The database is hold at the Museum and is used for research on the macro-ecology of pollinators and pollination (cesco.mnhn.fr).
Four Information-and-Data science groups are currently interacting with us, developing researches that may eventually improve participant experience:
- Regine Vignes group (MNHN-Paris, xper3.fr/) is working on developing the identification key (spipoll.snv.jussieu.fr/mkey/mkey-spipoll.html), in particular allowing the storage of all steps used within the key during photo identification. A big issue is to improve the accuracy of the key. It is likely that many more insects species or species groups could be identified on photo than the current 600 (e.g., some groups may be split in sub-groups if new criteria are found). However, it is currently very difficult to simultaneously capitalize on users’ experience to improve the key and modify the ontology of the key (learning process), as any addition of new criteria causes instability due to the already large number of terminal taxa.
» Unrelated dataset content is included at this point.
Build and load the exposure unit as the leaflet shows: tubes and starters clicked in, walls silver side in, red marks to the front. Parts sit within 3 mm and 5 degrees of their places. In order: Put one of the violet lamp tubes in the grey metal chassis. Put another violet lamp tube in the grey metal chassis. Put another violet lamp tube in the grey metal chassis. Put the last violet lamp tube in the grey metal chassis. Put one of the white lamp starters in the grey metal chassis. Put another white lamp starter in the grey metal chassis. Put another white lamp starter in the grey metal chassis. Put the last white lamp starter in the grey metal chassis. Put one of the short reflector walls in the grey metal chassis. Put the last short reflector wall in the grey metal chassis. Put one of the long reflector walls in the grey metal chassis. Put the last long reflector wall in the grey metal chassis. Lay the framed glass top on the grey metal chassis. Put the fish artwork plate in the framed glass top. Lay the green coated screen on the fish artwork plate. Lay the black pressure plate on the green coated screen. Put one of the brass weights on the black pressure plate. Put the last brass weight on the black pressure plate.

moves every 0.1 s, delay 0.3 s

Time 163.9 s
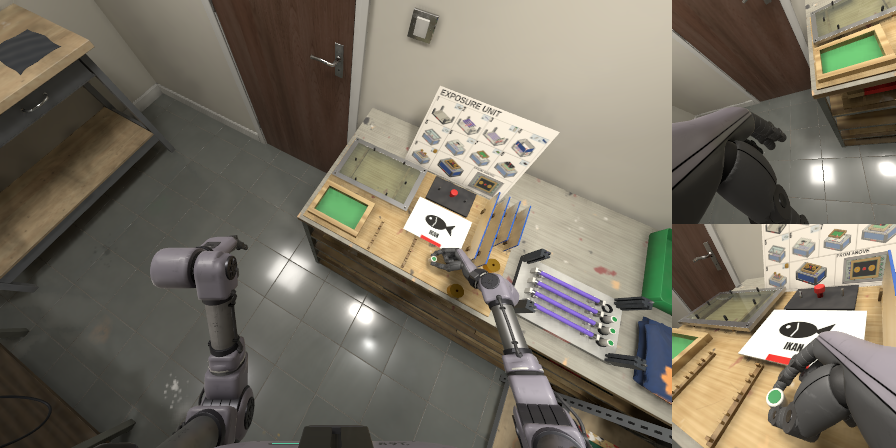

- David Gross-Amblard group (Inria-Rennes, www-druid.irisa.fr) is working on developing algorithms to allocate optimally simple tasks to many people to solve complex problems. With respect to Spipoll, complexity is, in particular, to validate insect identification. Each participant has some specific skills and acquires new ones during participation, and some free time to allow to identification. Validation may be more or less urgent depending on ongoing projects. Insects themselves are more or less difficult to identity and furthermore, participants have different experience with different insects. Validating photos will also affect participant score (in positive or negative way). On one hand, increasing one’s score is a strong motivation for participation, one the other hand, it’s more effective to avoid participants with poor score. Then, challenges related to validation may be addressed such as tagging collectively and with robustness a large number of photos on various criteria (e.g., coloration of honey bees, abrasion of insect’s wings, amount of pollen carried by insects, sex, etc.)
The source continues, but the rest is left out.